The Documents Compass group of the Virginia Foundation for the Humanities at the University of Virginia has spent much of the last year proofreading and transcribing thousands of pages of letters and other papers.

The documents are now available online for free at the University of Virginia Press’ digital imprint called Rotunda...

...The online project is a federal pilot study that aims to expand public access to the papers of America’s founders. It is funded by a $250,000 grant from the National Historical Publications and Records Commission, which is a division of the National Archives.

[Thanks Resource Shelf!]

UNL's Government Comics Digital Collection

The University of Nebraska-Lincoln Library has recently put together a very unique collection of government information. Free and available to all, UNL's Government Comics Collection is a digital library containing 174 scanned comics books from various government entities. In the government realm, comics books have had a long and rich history as a delivery medium for government information.

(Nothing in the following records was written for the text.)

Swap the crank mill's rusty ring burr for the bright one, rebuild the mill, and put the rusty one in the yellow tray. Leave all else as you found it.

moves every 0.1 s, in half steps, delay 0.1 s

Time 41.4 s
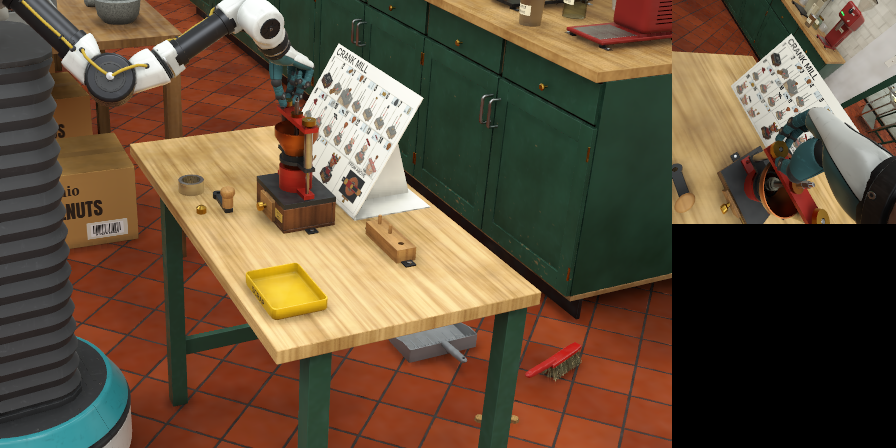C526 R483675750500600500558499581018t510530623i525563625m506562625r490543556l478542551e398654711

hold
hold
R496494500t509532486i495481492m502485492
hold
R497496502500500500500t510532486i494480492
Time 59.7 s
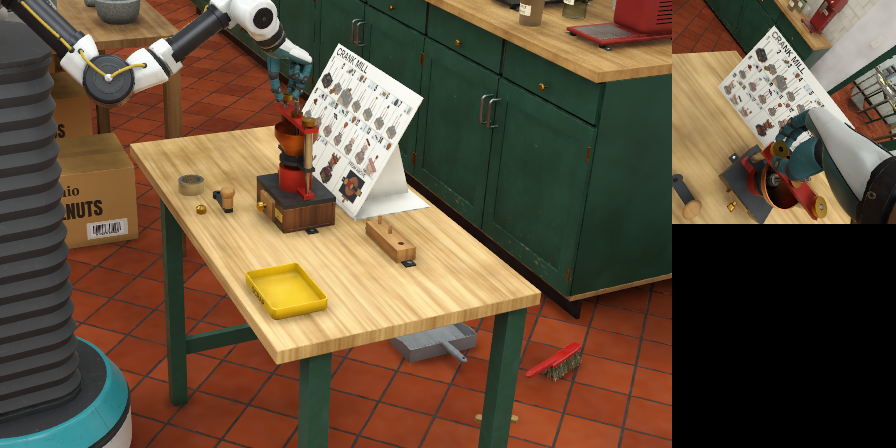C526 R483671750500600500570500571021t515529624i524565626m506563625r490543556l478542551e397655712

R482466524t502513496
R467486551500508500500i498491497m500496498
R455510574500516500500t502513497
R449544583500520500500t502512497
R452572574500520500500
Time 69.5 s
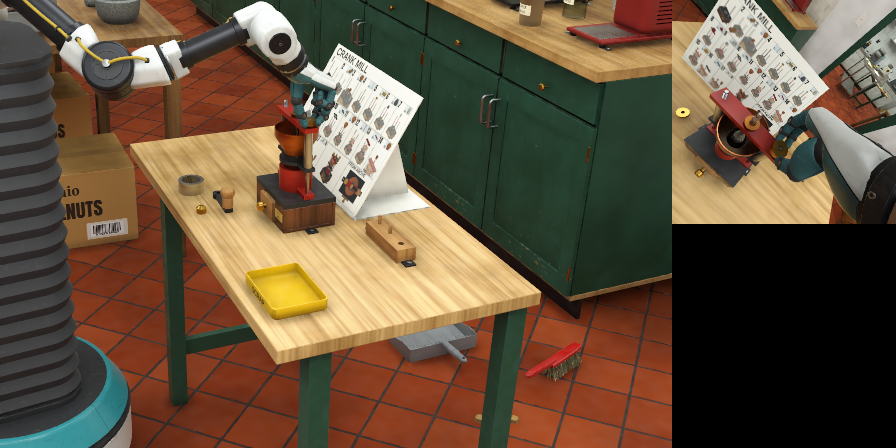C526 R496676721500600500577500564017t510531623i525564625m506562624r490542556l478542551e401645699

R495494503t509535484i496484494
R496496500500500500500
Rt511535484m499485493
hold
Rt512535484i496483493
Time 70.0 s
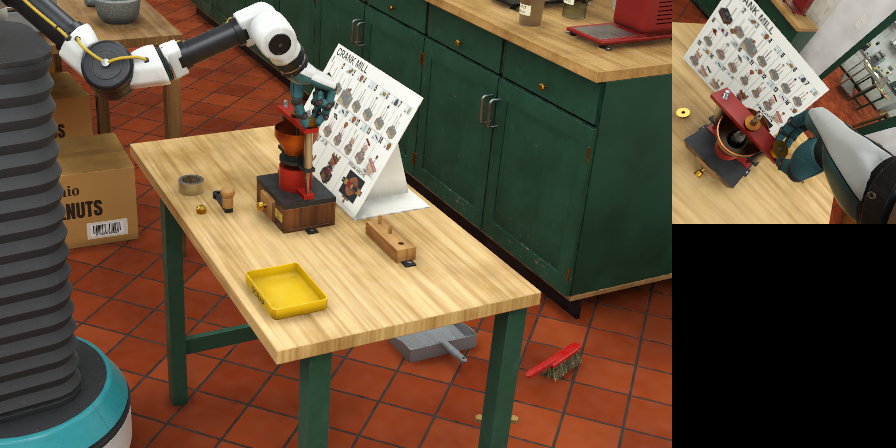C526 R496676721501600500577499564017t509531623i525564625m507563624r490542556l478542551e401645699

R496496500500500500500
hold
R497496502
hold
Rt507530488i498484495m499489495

UNL has managed to successfully amass a pretty impressive collection.

(found via MetaFilter)

Cornell library removes all restrictions on use of public domain reproductions

In a "dramatic change of practice," Cornell University Library has decided it will no longer require its users to seek permission to publish public domain items duplicated from its collections. I congratulate Cornell and hope that other libraries will follow this precedent.

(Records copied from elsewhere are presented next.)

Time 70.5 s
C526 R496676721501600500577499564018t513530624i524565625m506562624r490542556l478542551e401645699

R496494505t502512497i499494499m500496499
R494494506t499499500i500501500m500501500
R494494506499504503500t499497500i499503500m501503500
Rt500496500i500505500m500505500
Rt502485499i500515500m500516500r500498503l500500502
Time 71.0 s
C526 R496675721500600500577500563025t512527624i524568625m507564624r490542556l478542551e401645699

"The threat of legal action, however," noted Anne R. Kenney, Carl A. Kroch University Librarian, "does little to stop bad actors while at the same time limits the good uses that can be made of digital surrogates. We decided it was more important to encourage the use of the public domain materials in our holdings than to impose roadblocks." The immediate impetus for the new policy is Cornell's donation of more than 70,000 digitized public domain books to the Internet Archive (details at www.archive.org/details/cornell).

"Imposing legally binding restrictions on these digital files would have been very difficult and in a way contrary to our broad support of open access principles," said Oya Y. Rieger, Associate University Librarian for Information Technologies. "It seemed better just to acknowledge their public domain status and make them freely usable for any purpose. And since it doesn't make sense to have different rules for material that is reproduced at the request of patrons, we have removed permission obligations from public domain works."

[HT BoingBoing!]

Economist Interview with Brewster Kahle of Internet Archive

The Economist has an online article "The Internet's Librarian" that is also in the March 5th, 2009 print edition.

...the founder of the Internet Archive explains what has driven him for more than a decade. “We are trying to build Alexandria 2.0,” says Mr Kahle with a wide-eyed, boyish grin. Sure, and plenty of people are trying to abolish hunger, too.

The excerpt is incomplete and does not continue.